Сталин попытался остановить корейскую войну дипломатическим путем. 14 февраля 1951 года была опубликована его беседа с корреспондентом газеты «Правда». Сталин предложил принять предложение народного правительства Китая о прекращении военных действий на существующей линии фронта. Призыв Сталина: «Мир будет сохранен и упрочен, если народы мира возьмут дело сохранения мира в свои руки и будут отстаивать его до конца» – услышан не был.

На консультации в Пекин и Москву был приглашен Ким Ир Сен. В Москву он приехал вместе с партийным секретарем Северо-Восточного Китая Гао Ганом. Принятое тогда совместное со Сталиным решение было таково, что «перемирие теперь – выгодное дело».

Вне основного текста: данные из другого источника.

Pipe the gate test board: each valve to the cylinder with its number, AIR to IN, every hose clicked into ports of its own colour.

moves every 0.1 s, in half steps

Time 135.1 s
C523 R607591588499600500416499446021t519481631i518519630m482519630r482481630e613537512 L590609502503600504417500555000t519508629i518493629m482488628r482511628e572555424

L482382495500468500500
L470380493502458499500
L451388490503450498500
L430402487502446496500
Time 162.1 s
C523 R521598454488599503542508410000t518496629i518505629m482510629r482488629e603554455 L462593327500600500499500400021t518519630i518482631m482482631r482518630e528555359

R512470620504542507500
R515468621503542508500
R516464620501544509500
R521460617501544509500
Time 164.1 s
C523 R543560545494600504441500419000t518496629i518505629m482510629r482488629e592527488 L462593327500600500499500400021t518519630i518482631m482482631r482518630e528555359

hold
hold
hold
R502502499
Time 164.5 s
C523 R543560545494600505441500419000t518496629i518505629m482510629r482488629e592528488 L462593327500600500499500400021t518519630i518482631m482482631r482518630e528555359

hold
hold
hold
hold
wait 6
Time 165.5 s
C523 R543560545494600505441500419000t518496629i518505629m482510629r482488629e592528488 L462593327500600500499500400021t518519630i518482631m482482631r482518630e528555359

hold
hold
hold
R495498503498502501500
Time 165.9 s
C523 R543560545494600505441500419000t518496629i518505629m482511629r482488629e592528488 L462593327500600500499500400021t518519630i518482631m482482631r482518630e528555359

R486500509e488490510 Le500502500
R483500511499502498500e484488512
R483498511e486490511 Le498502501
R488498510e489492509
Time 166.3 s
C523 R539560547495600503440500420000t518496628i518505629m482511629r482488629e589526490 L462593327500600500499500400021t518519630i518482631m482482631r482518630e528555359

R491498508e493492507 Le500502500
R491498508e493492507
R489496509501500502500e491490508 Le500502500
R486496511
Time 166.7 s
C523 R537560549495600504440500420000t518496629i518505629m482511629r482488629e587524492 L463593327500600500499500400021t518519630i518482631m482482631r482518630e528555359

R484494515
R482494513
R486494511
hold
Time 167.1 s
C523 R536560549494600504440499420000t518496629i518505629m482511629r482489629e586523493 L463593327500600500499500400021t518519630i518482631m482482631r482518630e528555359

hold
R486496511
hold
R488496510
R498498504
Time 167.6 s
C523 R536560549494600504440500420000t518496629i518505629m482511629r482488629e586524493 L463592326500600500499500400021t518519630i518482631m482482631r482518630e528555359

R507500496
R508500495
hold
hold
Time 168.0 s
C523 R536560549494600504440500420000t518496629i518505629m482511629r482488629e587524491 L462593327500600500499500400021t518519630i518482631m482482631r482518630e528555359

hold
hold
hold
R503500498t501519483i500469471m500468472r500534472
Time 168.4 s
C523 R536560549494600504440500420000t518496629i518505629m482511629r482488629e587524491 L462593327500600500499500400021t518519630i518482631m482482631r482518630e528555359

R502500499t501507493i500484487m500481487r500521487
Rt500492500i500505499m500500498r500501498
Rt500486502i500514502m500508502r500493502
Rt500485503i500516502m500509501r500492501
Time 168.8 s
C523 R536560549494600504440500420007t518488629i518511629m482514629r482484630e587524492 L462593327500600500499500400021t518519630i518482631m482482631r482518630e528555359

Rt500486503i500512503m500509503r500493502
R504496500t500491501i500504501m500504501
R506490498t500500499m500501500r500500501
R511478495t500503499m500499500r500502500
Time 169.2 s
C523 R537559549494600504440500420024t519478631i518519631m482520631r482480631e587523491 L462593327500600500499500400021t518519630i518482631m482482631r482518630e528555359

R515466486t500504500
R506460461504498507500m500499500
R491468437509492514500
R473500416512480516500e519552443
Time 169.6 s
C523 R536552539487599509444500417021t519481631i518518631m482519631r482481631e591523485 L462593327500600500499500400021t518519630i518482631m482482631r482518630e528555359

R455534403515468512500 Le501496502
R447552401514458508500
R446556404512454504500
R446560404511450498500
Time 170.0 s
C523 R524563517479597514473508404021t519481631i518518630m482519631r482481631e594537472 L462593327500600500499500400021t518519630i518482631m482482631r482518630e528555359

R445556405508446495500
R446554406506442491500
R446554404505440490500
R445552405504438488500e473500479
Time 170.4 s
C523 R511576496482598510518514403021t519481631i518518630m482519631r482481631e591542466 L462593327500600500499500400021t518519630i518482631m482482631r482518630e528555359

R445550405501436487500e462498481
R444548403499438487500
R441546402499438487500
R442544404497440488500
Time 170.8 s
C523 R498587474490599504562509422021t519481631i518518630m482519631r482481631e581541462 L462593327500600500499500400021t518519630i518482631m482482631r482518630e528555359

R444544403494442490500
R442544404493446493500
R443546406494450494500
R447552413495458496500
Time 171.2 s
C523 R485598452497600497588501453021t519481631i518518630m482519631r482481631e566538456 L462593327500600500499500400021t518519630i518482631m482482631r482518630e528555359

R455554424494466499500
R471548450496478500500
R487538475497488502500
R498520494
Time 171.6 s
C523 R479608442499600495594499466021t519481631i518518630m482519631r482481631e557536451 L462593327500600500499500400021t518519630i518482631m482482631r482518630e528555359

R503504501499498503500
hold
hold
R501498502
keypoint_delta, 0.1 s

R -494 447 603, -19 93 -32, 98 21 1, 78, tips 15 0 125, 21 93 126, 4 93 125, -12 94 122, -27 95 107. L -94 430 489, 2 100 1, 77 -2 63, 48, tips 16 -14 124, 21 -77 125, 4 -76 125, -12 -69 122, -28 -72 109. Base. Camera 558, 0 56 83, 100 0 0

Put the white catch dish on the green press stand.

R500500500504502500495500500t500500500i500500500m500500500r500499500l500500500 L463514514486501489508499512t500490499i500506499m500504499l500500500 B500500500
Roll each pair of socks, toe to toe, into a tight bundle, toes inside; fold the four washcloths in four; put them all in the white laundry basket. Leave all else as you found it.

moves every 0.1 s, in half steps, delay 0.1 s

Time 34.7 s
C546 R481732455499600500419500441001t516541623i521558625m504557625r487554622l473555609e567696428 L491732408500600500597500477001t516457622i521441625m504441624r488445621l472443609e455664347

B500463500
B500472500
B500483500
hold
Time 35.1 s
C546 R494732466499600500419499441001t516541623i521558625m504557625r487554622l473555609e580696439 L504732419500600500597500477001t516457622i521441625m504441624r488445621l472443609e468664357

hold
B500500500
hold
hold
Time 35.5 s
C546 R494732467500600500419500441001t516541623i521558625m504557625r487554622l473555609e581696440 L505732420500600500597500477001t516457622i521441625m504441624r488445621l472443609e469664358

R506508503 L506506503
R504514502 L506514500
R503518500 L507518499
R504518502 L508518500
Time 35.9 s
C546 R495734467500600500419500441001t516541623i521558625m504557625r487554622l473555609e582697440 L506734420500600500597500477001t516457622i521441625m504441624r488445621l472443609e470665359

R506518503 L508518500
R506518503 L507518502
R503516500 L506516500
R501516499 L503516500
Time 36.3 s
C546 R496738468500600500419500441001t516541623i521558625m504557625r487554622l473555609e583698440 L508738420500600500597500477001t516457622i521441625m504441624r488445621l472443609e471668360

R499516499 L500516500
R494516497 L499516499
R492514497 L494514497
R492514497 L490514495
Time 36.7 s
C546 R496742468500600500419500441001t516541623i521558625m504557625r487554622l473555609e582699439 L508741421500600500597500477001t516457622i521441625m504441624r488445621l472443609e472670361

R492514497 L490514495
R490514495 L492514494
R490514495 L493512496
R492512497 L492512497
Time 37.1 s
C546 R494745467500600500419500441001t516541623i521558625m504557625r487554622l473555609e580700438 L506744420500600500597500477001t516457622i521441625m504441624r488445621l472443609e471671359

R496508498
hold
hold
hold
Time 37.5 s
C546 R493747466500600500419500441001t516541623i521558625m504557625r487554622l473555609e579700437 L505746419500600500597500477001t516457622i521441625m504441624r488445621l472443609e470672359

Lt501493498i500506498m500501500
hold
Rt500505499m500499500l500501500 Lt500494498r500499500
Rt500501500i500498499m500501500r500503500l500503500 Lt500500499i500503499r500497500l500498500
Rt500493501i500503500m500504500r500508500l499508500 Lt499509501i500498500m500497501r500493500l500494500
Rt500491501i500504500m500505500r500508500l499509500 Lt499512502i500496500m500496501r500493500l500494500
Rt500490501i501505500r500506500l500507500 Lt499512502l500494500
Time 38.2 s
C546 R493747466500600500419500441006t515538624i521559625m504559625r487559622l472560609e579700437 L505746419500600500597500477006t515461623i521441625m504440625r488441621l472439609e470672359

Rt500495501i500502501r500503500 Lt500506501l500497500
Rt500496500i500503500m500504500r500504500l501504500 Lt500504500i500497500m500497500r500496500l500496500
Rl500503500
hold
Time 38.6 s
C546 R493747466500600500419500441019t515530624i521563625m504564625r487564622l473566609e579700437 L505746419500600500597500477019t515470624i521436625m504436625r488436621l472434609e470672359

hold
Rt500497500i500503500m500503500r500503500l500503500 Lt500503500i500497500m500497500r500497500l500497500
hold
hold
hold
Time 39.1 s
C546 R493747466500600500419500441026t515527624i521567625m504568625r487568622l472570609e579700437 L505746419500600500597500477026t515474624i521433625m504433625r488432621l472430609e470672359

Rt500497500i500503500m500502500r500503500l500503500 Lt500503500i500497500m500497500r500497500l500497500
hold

Надеясь на перелом в войне, американцы не собирались ее сворачивать. Более того, 21 июня 1951 года они потребовали от Генерального секретаря ООН рассмотреть вопрос о посылке дополнительного контингента войск государств – членов ООН, которые поддержали военное участие этой организации на стороне Южной Кореи, но свои войска пока не присылали.

Не медля, Сталин дал команду постоянному представителю СССР в ООН Я.А. Малику выступить по радиосети ООН и призвать воюющие в Корее стороны сесть за стол переговоров.

Малик всегда аккуратно выполнял поручения Сталина. Известно, что именно он в августе 1945 года вручил ультиматум японскому правительству, а затем ноту об объявлении войны. Американцы это хорошо знали и относились к этому дипломату с большим уважением.

Выступление Малика по американскому радио, которое состоялось 23 июня 1951 года, поколебало непримиримую позицию американского руководства. Громыко предложил американскому послу в Москве ограничить переговоры военными вопросами, не затрагивая политических и территориальных проблем.

Эти переговоры начались 10 июля 1951 года. Они были затяжными и заняли два с половиной года. И все это время на линии 38-й параллели, то затихая, то обостряясь, шла непрерывная позиционная война. Активные военные действия с земли переместились в корейское небо.

При планировании скоротечной войны не предусматривалось необходимости широкого участия северокорейской авиации. В военно-воздушных силах армии КНДР на ее начало имелось всего лишь 32 летчика, способных сесть за штурвал боевого самолета. Из них только 10 человек с большой натяжкой можно было считать летчиками истребительной авиации. У северокорейцев не было реактивных истребителей. Зенитная артиллерия была слабой.

Имея в своем распоряжении более 650 боевых самолетов, американцы за считаные дни войны сровняли с землей базовые аэродромы на северокорейской территории.

Советскому Союзу пришлось срочно направить нашу истребительную авиацию для прикрытия тыловых северокорейских стратегических объектов от налетов американской авиации. Необходимо было также защищать приграничные с Северной Кореей северо-восточные районы Китая.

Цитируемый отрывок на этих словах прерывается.